Knocking on the Revolving Door: Analyzing Recidivism in San Francisco

by Meg Degeneffe, SF2011

Last week I felt like I made a difference in my city.

Last week the Fellows presented on our final project: analyzing recidivism in San Francisco. Recidivism is a huge challenge facing cities, with most studies showing 50% to
80% of those released from custody re-offend. Unfortunately, a comprehensive analysis
of recidivism in San Francisco
has not been completed before. With the San Francisco Sheriff’s Department’s
new Jail Management System in place, we were able to look at records of almost
800 offenders – an immense amount of data including demographic information and charges
(sometimes many charges) for each individual.

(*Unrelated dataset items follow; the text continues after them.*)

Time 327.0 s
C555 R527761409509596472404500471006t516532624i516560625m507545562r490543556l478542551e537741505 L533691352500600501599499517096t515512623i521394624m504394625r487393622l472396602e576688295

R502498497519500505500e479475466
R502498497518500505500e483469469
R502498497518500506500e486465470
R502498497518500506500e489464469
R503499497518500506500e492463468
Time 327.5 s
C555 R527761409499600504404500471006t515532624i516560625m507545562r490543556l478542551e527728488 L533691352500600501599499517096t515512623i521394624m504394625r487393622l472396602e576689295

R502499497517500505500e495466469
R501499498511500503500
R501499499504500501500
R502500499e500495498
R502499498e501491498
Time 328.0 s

Managing information is a huge challenge for government today, especially for local government. With increased automation and more
technologically-savvy data collection, we have more information about what is
happening on the ground than ever before. The challenge is in translating that
information to tell a story about the larger picture, a story that helps us
make better decisions.

In our case there are a lot of people who know a part of that picture – there are many professionals working with individuals released
from jail to provide them resources and opportunities. Looking at the data
bears out some anecdotal trends—for instance, many re-offenders’ subsequent
crimes are drug or drug-related offenses. There are also somewhat surprising
results, including that many re-offenders commit their second offense very soon
after release. We’ll be submitting our final analysis later this year.

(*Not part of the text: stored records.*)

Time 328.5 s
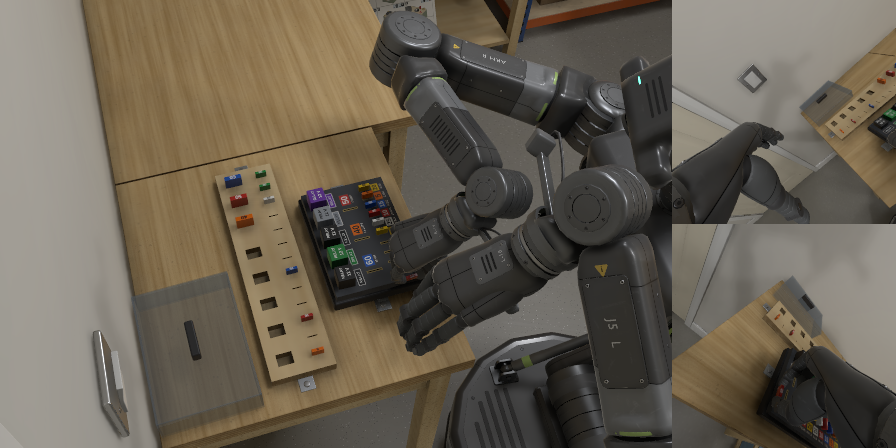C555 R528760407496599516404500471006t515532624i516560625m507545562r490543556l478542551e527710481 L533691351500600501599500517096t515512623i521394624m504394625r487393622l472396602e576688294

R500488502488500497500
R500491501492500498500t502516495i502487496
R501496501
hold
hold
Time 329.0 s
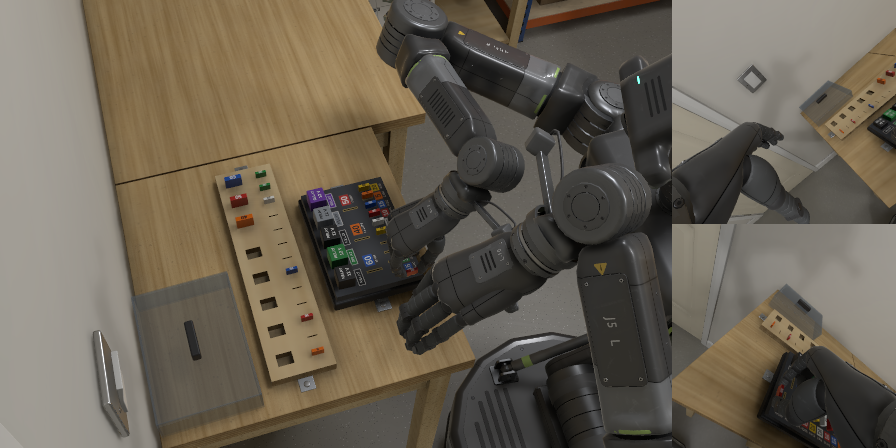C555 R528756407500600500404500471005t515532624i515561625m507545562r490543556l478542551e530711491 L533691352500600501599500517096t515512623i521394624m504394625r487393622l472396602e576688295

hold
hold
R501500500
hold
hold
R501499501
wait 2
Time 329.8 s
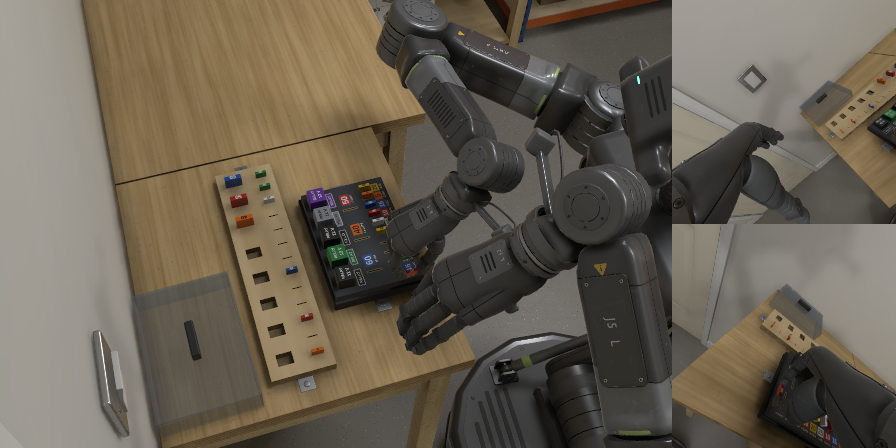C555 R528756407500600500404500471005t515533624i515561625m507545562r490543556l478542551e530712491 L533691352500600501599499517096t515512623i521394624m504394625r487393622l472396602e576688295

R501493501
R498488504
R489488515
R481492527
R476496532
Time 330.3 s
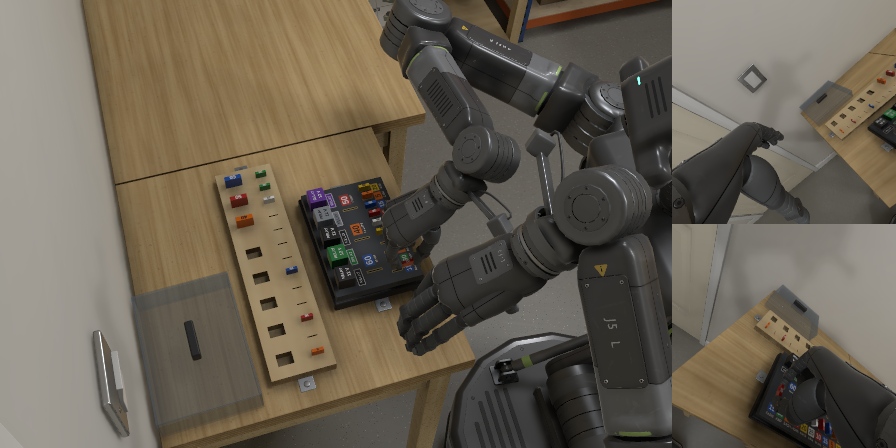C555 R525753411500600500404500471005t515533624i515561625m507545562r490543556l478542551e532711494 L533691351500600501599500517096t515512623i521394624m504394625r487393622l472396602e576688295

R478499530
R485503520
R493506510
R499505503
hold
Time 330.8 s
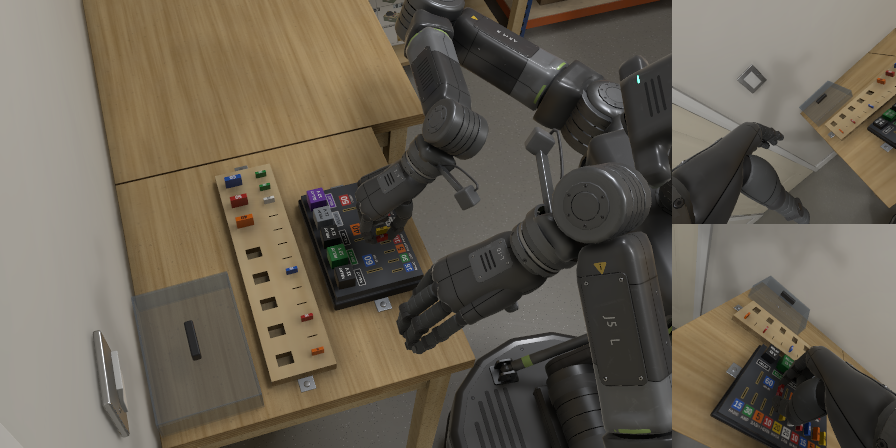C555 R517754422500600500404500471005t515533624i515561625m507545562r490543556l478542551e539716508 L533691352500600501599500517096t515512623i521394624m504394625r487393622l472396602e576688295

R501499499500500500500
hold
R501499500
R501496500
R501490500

Quantifying these trends helps us see what we are doing right and investigate what we could do better. It gives the Sheriff’s
Department a fresh look at their constant challenge: how do we help people
released from jail stay out? With prison overcrowding in California
state prisons, and re-alignment bringing more inmates to San Francisco, the challenge will only become
more real. San Francisco
could experience up to a 42
increase in its jail population. I think we made an important
contribution, but there is a lot more work to be done – work that
makes our cities safer and helps people lead healthy, productive lives.